By Heather Somerville and Paul Lienert
SAN FRANCISCO/DETROIT (Reuters) - Ride services company Lyft Inc is poised to take advantage of a surge of investor interest in the transportation service sector as it closes in on a possible sale of the company or new capital raise, people familiar with the situation said.
Venture capitalists and corporate investors have poured nearly $28 billion into the ride services sector over the past decade, propelling growth at Lyft, China's Didi Chuxing Technology Co and Uber Technologies Inc [UBER.UL], according to a Reuters analysis.
Lyft has been working for about a year with Silicon Valley investment bank Qatalyst Partners, people familiar with the matter said. Lyft has used the firm to look at acquisition offers, investments, fundraising and partnership deals.
Founded by Frank Quattrone, Qatalyst is best known for helping technology companies find buyers. It had advised LinkedIn Corp <LNKD.N> on its sale to Microsoft Corp <MSFT.O>.
While it is not certain if Lyft will proceed with a deal, people familiar with the situation said General Motors Co <GM.N> and Didi Chuxing, which already have investments in Lyft, could expand their stakes in the San Francisco-based startup.
One Didi investor said any role the Chinese ride service played in a Lyft deal would likely be in coordination with a large automaker, rather than on its own. The investor did not want to be identified.
A Lyft spokeswoman declined to comment on whether any investment talks were going on, or on the relationship with Qatalyst, which was previously reported by the Wall Street Journal.
GM, the third-largest global automaker by vehicle sales, reaffirmed its commitment to expanding services with Lyft, but did not comment on potential future investments. GM invested $500 million in Lyft earlier this year.
Didi has declined to comment. The company, which is battling Uber in the Chinese market, said in June that it had raised $7.3 billion in new funding, including $1 billion from Apple Inc <AAPL.O>.
INVESTING IN RIDE SERVICES
Lyft's capital raising efforts come as an array of deep-pocketed players - from big auto makers to Saudi Arabia's Public Investment Fund - are betting billions of dollars that selling transportation services a ride at a time will become a profitable, global business.
More than 70 percent of the $38 billion invested in all transportation-related startups during the past decade, including autonomous driving technology companies, has gone into ride services companies, according to the Reuters analysis of venture investments in more than 500 mobility-related startups over the past decade. The analysis was based on publicly available data on investments, as compiled by Crunchbase, CB Insights and other sources, including the companies.
San Francisco-based Uber is valued at around $62.5 billion, Beijing-based Didi at around $25 billion and Lyft at around $5.5 billion. By comparison, GM, which reported a record $9.7 billion profit in 2015, is valued at $43 billion.
Uber says it is profitable in the United States and Canada and about 100 cities globally, but is losing more than $1 billion a year in China.

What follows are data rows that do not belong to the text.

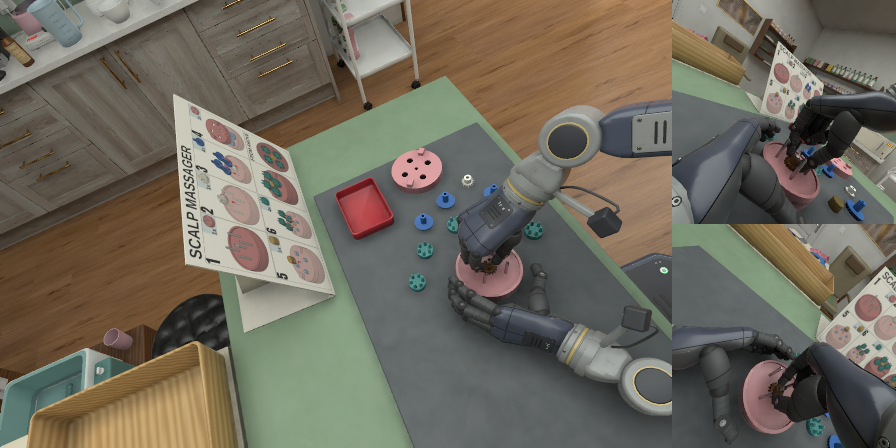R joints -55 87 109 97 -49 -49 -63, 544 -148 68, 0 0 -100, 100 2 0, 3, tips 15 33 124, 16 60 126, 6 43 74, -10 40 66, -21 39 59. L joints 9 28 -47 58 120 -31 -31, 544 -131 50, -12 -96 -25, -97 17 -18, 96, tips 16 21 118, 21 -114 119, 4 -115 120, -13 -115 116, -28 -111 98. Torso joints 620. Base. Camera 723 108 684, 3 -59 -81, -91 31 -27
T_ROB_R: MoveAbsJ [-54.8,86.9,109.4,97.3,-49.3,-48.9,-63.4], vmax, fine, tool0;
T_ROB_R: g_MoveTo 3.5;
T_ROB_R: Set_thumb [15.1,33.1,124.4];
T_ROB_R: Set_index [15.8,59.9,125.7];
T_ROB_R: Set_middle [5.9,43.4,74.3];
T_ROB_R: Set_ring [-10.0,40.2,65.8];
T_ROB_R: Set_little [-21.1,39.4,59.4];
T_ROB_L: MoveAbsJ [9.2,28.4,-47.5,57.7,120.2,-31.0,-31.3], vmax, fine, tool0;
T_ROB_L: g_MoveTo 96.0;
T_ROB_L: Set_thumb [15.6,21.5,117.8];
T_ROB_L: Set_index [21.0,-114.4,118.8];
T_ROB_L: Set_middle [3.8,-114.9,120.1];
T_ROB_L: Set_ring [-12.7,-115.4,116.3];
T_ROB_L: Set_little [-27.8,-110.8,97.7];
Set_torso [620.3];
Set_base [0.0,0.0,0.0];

Privately held Lyft is not profitable but is projecting $1.9 billion gross annual revenue based on bookings in May, according to a source familiar with the matter.
Initially, ride services startups relied on venture capital. Established automakers have recently put more of the cash they earned from booming vehicle sales into the ride services sector.
In addition to GM's investment in Lyft, Volkswagen AG <VOWG_p.DE> invested $300 million in Gett, and Toyota Motor Corp <7203.T> invested an undisclosed amount in Uber.
GM is working with Lyft to develop new services, such as a program called Express Drive, that allows drivers to rent a GM vehicle and use it to earn money providing rides.
The larger goal of the partnership is to use GM's manufacturing prowess and Lyft's network of more than 315,000 drivers to build a network of electric and eventually autonomous cars that generate revenue most of the day, instead of sitting idle in owners' driveways.
GM President Dan Ammann last month outlined the strategy to tie together GM's investment in Lyft and its acquisition of autonomous vehicle technology startup Cruise Automation, which industry sources estimate could cost up to $1.2 billion.
Ammann and Lyft President and Co-founder John Zimmer will appear together a technology event in Aspen, Colorado next month.
"We are making excellent progress in executing the key initiatives in our previously announced strategic alliance with Lyft, including implementing the Express Drive short-term vehicle rental program and working toward deploying autonomous vehicles into an on-demand network," GM said in a statement. Corporate investments in ride services and other mobility-related startups are likely to escalate, said Evangelos Simoudis, whose firm Synapse Partners advises large companies on how to adapt innovation strategies from entrepreneurs.
"Corporations recognize the high risk of being disrupted by technology startups," Simoudis said. In turn, "Silicon Valley sees transportation as a stagnant industry in need of transformation."